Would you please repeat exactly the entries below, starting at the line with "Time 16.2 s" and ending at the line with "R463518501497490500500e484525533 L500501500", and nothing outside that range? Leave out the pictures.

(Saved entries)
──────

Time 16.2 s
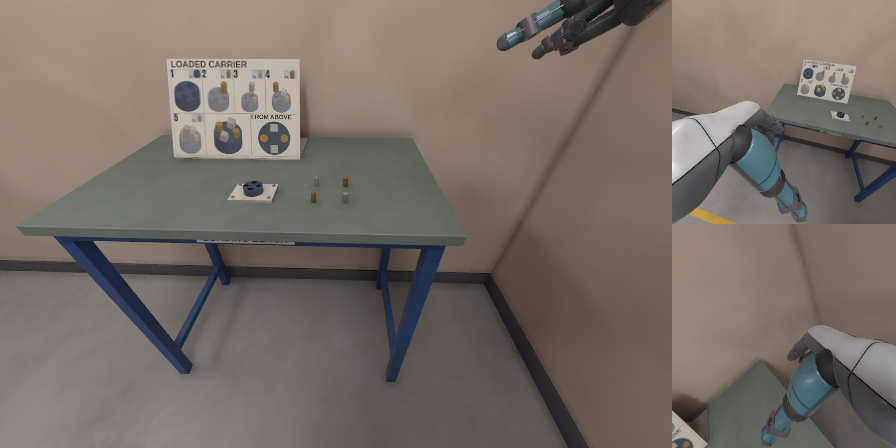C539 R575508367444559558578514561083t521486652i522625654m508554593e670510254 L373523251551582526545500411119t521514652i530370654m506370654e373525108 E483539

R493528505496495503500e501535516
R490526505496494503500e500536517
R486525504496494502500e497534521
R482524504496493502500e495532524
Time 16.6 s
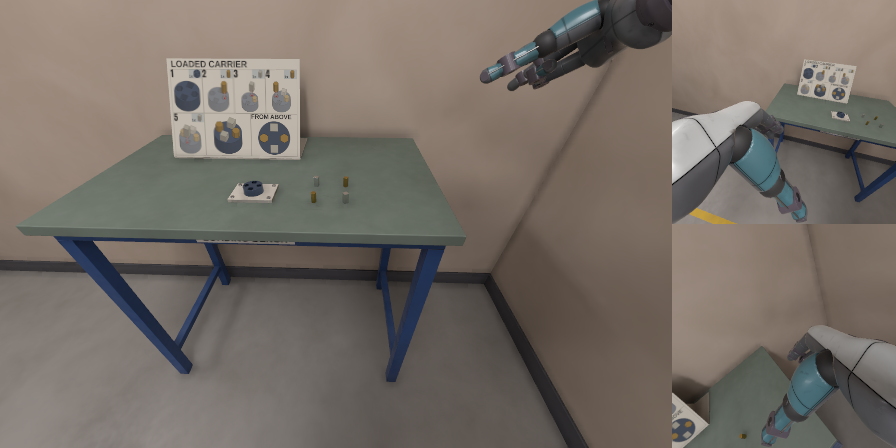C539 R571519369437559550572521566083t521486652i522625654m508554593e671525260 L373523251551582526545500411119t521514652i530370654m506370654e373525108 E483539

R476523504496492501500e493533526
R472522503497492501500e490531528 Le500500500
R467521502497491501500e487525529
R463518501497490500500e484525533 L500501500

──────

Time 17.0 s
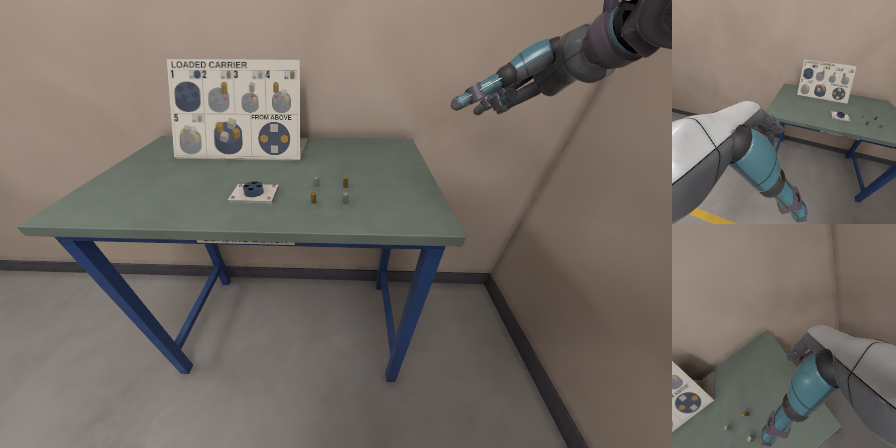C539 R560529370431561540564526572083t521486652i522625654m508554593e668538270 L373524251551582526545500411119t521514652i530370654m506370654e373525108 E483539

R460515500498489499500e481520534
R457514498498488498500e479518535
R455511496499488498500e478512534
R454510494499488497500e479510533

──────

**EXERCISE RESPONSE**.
Time 16.2 s
C539 R575508367444559558578514561083t521486652i522625654m508554593e670510254 L373523251551582526545500411119t521514652i530370654m506370654e373525108 E483539

R493528505496495503500e501535516
R490526505496494503500e500536517
R486525504496494502500e497534521
R482524504496493502500e495532524
Time 16.6 s
C539 R571519369437559550572521566083t521486652i522625654m508554593e671525260 L373523251551582526545500411119t521514652i530370654m506370654e373525108 E483539

R476523504496492501500e493533526
R472522503497492501500e490531528 Le500500500
R467521502497491501500e487525529
R463518501497490500500e484525533 L500501500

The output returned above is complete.